Following the previous example, we may replace the first argument with
loaded_census=synpp.stage("my.pipeline.census.raw", file_path="path/to/alternative/census")
.
This compact way of defining stages does not support all functionality, for instance custom stage devalidation,
but functionality that requires the context object are also possible via the helper method synpp.get_context()
.
The synpp
pipeline comes with a command line tool, which can be called like
python3 -m synpp [config_path]
If the config path is not given, it will assume config.yml
. This file should
contain everything to run a pipeline. A simple version would look like this:
# General pipeline settings
working_directory: /path/to/my/working_directory
# Requested stages
run:
- my_first_module.my_first_stage
- my_first_parameterized_stage:
param1: 123
param2: 345
# These are configuration options that are used in the pipeline
config:
my_option: 123
It receives the working directory, a list of stages (which may be parameterized)
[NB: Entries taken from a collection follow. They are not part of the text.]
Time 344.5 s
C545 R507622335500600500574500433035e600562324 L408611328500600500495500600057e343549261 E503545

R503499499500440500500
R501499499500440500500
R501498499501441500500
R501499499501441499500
and all configuration options. The stages listed above should be available
as Python modules or classes. Furthermore, aliases
can be defined as a top-level
element of the file.
This repository contains an example of the pipline. To run it, you will need
pandas
as an additional Python dependency. For testing, you can clone this
repository to any directory on your machine. Inside the repository directory
you can find the example
directory. If you did not install synpp
yet,
you can do this by executing
pip install .
inside of the repository directory. Afterwards, open examples/config.yml
and adjust the working_directory
path. This is a path that should exist on
your machine and it should be empty. The best is if you simply create a new
folder and add the path in config.yml
.
You can now go to examples
and call the pipeline code:
cd examples
python3 -m synpp
It will automatically discover config.yml
(but you could path a different
config file path manually as a command line argument). It will then download
the NYC taxi data for January, February and March 2018 (see configuration
options in config.yml
). Note that this is happening in one stage for which
you can find the code in nyc_taxi.download
. It is parameterized by a month
and a year to download the respective data set. These data sets then go into
nyc_taxi.aggregate
, where they are merged together. Finally, an average
occupancy value is printed out in nyc_taxi.print_occupancy
. So the dependency
structure is as follows:
nyc_taxi.aggregate depends on multiple nyc_taxi.download(year, month)
nyc_taxi.print_occupancy depends on nyc_taxi.aggregate
After one successful run of the pipeline you can start it again. You will notice
that the pipeline does not download the data again, because nothing has changed
for those stages. However, if you would change the requested months in config.yml
the pipeline may download the additional data sets.